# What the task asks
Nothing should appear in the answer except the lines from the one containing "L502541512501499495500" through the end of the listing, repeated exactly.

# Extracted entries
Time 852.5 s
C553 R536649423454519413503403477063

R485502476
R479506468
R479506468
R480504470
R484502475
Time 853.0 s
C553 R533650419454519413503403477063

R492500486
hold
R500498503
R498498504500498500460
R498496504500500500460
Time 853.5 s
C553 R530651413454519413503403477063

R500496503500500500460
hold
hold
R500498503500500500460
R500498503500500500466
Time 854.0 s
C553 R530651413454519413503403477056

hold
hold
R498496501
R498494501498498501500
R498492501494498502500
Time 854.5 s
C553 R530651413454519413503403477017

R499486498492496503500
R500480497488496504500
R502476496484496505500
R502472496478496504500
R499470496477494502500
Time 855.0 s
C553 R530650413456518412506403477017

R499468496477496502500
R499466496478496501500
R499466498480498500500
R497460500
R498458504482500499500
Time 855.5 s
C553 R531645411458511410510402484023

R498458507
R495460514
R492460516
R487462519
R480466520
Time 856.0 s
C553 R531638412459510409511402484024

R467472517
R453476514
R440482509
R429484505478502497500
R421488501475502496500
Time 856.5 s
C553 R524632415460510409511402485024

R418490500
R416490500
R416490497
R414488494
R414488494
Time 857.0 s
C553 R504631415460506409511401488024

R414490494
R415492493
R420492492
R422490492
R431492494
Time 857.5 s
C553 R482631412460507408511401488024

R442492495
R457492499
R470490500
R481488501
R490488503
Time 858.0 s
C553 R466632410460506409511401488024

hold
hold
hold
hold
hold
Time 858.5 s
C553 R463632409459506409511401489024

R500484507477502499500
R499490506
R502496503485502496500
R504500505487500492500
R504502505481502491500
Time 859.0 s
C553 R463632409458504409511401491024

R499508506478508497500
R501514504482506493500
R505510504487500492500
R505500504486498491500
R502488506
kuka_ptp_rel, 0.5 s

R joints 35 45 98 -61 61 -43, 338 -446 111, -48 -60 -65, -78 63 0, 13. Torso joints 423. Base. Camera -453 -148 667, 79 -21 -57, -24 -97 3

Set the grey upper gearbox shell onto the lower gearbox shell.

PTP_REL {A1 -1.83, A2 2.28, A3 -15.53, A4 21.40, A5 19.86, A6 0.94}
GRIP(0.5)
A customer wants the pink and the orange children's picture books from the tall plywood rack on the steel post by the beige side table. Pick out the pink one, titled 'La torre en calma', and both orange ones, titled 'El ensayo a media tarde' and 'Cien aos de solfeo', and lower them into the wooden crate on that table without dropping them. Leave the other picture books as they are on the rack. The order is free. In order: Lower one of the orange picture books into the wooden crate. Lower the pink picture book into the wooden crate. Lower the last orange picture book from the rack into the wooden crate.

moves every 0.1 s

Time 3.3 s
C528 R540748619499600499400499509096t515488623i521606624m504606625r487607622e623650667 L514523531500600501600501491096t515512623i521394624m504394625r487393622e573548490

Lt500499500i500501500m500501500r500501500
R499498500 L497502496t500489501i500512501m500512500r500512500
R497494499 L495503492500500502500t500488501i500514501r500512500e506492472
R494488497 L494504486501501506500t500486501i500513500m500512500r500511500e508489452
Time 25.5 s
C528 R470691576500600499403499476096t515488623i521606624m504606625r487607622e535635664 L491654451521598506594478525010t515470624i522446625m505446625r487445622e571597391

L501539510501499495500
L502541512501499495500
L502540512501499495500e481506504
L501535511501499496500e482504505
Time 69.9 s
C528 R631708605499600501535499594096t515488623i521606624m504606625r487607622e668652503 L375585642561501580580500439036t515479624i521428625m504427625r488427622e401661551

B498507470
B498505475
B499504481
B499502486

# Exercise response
L502541512501499495500
L502540512501499495500e481506504
L501535511501499496500e482504505
Time 69.9 s
C528 R631708605499600501535499594096t515488623i521606624m504606625r487607622e668652503 L375585642561501580580500439036t515479624i521428625m504427625r488427622e401661551

B498507470
B498505475
B499504481
B499502486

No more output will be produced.